Извлечение этих полей из события журнала JSON - относительно простое упражнение по синтаксическому анализу. Пользователи Python могут ссылаться на сценарий extractConversations из WA-Testing-Tool, который анализирует данные журнала JSON и создает как фрейм данных Pandas, так и файл CSV, содержащий только интересующие поля.

Определите аналитическую цель

Как уже говорилось в Части 1, у каждого персонажа разные области внимания. Аналитик намерений хочет найти ответы пользователя на вопросы открытого диалога. Аналитик намерений хочет видеть, какие узлы генерируют самые неожиданные ответы. Бизнес-аналитик хочет увидеть, сколько звонков увеличилось.

Поля интересов в предыдущем разделе могут быть объединены в рецепты, поддерживающие каждую из этих целей и многое другое. Анализ работает лучше всего, когда вы знаете, какова ваша цель анализа, однако ниже я расскажу о некоторых общих шаблонах, чтобы вы начали.

Фильтрация данных для аналитической цели

В зависимости от аналитической цели вам может потребоваться применить фильтр «с учетом разговора» к событиям журнала, чтобы систематизировать их по разговору, или вы можете оставаться независимым от разговора.

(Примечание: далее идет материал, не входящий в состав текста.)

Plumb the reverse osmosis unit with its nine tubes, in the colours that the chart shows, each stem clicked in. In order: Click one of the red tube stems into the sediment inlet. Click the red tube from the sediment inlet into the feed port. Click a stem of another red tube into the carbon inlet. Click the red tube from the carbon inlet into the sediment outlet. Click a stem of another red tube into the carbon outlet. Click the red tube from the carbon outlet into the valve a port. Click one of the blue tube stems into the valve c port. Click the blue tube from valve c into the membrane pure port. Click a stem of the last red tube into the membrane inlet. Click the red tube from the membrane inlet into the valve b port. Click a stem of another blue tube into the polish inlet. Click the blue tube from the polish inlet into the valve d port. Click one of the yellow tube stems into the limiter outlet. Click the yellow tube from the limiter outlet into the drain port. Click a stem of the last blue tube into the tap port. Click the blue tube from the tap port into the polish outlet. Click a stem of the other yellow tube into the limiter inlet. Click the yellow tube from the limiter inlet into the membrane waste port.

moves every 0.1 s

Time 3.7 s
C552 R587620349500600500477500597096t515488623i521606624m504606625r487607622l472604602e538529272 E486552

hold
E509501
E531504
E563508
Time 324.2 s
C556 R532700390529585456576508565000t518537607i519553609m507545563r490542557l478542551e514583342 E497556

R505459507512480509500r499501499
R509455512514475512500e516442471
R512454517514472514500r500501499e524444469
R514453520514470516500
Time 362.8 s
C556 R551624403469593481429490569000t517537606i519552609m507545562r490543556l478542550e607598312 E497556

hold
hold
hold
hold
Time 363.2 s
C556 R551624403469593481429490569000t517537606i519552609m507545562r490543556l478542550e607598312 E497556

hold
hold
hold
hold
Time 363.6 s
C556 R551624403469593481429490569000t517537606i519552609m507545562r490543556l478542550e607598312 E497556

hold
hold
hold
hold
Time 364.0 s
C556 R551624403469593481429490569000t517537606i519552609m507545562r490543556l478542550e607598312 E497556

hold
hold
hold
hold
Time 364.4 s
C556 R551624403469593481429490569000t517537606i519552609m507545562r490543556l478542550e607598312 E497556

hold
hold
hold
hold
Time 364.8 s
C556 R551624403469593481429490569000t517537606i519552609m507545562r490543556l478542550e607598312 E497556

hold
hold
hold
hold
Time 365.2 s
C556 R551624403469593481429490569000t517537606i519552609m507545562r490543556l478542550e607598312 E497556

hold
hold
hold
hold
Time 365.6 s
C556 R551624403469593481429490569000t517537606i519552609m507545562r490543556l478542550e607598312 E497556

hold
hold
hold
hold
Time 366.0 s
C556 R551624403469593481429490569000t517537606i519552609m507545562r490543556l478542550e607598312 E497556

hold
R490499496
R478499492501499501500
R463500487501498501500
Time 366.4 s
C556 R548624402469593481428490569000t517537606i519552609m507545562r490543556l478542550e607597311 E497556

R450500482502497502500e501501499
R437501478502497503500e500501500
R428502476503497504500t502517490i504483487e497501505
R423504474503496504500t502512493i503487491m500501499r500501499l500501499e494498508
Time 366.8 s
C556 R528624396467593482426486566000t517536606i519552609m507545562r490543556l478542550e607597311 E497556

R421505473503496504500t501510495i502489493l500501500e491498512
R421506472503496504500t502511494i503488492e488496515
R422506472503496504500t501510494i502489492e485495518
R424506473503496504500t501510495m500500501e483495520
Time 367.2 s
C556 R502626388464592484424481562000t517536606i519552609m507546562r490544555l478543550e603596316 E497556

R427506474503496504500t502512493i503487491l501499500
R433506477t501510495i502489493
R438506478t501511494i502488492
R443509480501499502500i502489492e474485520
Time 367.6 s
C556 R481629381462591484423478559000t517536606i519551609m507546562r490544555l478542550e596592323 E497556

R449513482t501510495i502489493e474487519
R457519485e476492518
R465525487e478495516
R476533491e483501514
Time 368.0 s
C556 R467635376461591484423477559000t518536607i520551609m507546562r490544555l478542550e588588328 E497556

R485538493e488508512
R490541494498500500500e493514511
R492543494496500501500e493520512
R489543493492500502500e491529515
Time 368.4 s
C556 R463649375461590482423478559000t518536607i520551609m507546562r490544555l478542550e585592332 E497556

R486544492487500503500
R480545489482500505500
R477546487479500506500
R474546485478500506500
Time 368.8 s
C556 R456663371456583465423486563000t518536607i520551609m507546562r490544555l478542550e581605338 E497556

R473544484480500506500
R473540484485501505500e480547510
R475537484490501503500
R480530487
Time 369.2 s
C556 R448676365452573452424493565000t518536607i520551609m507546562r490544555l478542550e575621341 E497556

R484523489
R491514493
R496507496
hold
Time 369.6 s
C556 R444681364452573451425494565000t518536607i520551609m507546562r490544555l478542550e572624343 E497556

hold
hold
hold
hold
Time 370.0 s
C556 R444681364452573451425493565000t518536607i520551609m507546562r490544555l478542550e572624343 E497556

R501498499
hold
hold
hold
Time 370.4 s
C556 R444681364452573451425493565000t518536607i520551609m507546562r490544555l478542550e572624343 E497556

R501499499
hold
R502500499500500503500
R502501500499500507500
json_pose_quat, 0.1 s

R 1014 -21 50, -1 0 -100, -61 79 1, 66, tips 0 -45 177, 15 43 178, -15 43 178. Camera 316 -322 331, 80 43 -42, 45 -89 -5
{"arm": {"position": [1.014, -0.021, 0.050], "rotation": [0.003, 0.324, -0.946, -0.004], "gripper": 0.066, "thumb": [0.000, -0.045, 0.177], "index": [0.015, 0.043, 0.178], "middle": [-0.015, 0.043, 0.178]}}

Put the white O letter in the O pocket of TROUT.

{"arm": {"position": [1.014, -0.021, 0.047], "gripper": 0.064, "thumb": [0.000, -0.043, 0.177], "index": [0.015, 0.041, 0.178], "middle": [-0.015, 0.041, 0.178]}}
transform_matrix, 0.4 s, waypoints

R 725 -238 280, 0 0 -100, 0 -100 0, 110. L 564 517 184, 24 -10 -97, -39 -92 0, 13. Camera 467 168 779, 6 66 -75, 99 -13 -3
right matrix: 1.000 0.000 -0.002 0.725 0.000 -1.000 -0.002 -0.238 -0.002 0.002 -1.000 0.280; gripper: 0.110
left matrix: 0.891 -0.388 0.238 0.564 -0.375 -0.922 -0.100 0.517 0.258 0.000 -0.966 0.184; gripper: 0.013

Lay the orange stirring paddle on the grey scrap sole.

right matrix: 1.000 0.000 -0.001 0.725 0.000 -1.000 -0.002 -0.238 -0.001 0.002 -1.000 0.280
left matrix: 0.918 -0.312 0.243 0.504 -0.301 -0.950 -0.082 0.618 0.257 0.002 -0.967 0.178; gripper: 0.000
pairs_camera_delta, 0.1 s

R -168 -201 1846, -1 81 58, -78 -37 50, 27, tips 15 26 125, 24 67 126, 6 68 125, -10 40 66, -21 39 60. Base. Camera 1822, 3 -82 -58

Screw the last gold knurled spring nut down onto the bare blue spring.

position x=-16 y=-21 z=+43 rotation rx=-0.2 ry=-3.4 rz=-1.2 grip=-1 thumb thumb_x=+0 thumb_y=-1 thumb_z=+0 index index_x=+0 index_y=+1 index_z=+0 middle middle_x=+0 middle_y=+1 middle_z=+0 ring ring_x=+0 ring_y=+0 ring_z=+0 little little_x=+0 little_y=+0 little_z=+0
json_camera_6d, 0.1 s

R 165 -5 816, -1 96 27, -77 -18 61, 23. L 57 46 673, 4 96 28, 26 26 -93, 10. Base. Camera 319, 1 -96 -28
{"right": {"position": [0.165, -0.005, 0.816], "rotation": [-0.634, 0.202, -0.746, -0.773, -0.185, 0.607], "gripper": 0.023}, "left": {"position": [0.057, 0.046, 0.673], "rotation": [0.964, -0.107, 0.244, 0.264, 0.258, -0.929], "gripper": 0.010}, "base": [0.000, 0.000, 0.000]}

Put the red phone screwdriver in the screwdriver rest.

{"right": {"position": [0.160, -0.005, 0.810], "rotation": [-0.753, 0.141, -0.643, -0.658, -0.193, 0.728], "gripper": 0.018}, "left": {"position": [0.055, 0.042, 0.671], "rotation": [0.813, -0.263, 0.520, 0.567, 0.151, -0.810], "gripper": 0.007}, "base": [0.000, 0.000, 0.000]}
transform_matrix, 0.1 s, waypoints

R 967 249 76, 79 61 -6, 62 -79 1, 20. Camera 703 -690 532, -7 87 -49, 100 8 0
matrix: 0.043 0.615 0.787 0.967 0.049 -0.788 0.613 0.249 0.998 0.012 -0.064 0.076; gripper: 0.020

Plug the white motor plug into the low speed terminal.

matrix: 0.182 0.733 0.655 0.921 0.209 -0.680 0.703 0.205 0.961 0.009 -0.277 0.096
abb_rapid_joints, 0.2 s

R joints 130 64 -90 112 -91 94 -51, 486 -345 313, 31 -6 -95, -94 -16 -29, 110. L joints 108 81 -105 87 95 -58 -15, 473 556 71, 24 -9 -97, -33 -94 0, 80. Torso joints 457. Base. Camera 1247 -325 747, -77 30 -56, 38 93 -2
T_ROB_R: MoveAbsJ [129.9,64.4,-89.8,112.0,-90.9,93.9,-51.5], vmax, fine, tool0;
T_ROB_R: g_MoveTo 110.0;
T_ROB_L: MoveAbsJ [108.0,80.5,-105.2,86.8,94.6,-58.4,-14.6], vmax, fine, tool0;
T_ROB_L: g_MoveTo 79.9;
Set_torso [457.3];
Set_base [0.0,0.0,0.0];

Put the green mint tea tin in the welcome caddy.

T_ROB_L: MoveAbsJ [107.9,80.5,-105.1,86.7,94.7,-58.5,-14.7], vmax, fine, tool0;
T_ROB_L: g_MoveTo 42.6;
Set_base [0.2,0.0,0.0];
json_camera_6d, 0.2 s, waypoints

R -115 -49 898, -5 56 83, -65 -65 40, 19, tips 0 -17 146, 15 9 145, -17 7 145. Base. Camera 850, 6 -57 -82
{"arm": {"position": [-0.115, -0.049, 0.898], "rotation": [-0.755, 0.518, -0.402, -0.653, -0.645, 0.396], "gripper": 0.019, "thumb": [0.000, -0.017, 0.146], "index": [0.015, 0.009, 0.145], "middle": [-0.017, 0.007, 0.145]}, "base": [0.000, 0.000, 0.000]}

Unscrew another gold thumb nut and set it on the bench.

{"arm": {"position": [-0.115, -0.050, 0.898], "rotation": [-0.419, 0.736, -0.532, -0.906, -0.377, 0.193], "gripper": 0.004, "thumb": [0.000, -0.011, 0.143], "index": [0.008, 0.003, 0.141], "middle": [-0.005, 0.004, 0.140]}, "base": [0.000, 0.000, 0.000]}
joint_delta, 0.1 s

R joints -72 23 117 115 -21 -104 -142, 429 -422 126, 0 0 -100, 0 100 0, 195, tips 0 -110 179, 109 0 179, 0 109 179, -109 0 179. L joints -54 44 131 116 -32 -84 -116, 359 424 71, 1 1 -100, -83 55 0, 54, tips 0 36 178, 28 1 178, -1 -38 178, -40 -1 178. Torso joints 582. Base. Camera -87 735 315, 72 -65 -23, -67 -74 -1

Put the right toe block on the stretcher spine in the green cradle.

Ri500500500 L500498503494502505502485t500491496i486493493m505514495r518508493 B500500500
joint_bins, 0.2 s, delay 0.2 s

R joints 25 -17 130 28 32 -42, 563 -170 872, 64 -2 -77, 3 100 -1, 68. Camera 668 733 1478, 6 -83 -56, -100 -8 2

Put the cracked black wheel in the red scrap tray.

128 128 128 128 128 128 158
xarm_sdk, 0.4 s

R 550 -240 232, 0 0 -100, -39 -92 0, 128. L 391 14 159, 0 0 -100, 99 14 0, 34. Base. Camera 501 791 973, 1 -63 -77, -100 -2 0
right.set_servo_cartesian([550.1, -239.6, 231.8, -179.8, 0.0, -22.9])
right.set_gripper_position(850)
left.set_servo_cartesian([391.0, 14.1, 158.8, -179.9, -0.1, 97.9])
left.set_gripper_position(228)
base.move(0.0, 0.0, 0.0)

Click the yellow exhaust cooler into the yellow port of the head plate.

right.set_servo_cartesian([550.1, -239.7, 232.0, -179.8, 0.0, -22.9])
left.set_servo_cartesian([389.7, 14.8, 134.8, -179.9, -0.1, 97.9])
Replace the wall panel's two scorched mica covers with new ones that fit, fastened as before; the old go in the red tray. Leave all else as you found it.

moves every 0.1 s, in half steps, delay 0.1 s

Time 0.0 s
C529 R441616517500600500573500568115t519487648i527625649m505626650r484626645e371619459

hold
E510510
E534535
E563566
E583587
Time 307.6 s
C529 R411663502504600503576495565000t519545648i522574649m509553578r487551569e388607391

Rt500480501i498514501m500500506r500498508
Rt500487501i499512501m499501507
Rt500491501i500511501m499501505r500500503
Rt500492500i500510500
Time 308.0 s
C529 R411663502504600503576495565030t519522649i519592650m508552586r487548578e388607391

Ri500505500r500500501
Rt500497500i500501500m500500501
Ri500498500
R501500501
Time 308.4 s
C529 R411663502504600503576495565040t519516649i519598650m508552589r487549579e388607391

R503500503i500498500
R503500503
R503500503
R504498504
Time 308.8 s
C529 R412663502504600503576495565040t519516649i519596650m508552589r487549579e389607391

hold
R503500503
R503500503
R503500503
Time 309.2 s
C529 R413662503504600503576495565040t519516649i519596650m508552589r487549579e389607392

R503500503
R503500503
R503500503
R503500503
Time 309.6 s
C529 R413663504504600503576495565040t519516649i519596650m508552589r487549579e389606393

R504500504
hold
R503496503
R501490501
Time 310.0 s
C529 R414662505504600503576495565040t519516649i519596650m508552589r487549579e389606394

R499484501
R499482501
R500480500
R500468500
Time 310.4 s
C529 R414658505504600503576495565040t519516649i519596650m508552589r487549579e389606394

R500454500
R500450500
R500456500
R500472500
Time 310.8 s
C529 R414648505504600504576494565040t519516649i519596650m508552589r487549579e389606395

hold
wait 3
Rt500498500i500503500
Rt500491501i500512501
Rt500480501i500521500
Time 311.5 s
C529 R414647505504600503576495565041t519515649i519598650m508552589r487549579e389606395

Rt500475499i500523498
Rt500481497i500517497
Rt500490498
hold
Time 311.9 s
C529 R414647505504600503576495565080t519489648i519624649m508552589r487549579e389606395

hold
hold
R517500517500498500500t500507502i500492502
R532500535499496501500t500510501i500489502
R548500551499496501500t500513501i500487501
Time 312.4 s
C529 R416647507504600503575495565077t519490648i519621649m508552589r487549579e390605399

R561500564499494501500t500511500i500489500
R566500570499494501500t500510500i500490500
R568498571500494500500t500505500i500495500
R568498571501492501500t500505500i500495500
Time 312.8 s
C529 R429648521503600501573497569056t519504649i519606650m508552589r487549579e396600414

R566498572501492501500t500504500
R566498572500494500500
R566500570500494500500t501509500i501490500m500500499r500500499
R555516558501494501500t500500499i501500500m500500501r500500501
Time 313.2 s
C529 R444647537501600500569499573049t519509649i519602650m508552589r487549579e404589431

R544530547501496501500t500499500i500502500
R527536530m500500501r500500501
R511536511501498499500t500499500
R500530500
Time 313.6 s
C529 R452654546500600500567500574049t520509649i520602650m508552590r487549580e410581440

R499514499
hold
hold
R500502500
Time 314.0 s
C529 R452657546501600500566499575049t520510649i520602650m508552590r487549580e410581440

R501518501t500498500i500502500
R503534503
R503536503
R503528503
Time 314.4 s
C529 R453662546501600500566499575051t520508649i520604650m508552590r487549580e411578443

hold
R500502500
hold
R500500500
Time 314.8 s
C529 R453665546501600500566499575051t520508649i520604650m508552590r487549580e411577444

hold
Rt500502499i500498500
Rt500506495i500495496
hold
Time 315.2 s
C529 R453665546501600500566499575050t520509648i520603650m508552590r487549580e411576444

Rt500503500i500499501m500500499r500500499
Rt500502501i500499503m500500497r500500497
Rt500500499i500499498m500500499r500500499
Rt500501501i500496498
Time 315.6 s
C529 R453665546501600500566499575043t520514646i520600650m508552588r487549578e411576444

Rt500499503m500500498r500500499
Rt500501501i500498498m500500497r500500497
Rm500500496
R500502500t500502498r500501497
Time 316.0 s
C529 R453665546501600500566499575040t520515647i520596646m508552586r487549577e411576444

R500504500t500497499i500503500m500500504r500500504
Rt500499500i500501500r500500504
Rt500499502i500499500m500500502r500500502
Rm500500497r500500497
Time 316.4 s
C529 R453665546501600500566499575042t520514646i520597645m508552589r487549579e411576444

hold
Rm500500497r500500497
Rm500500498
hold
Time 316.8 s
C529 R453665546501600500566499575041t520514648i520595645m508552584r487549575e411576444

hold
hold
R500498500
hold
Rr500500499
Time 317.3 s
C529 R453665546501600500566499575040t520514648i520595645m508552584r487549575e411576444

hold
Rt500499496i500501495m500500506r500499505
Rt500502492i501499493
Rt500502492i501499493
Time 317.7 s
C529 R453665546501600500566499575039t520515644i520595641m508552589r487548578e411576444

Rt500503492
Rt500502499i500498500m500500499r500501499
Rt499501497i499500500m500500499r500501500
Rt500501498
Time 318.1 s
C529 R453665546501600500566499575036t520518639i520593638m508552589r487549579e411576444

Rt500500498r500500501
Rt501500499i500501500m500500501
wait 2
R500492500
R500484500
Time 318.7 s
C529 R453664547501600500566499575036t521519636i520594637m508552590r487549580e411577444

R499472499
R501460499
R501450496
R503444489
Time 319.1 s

Например, «получить все ответы на узел диалога X» не зависит от диалога, в то время как «получить все первые ответы на узел диалога X» зависит от диалога (пользователь может посещать один и тот же узел диалога несколько раз в разговоре). Многие «подсчетные» аналитики могут быть выполнены любым способом: «сколько эскалаций произошло» можно ответить независимо от диалога, подсчитав количество событий с помощью узла эскалации в списке nodes_visited, но фильтр с поддержкой диалога также может сказать вам что произошло до или после эскалации. По возможности начните с аналитики, не зависящей от беседы, поскольку ее немного проще реализовать.

В следующем посте я продемонстрирую рецепты, обслуживающие общие аналитические паттерны.

Выражаю благодарность следующим рецензентам этого поста: Эрику Уэйну, Айшварии Харихаран, Одри Холломан, Мохаммаду Горджи-Сефидмазги и Даниэлю Зиска.

За дополнительной помощью в анализе и улучшении Watson Assistant обращайтесь в IBM Data and AI Expert Labs and Learning.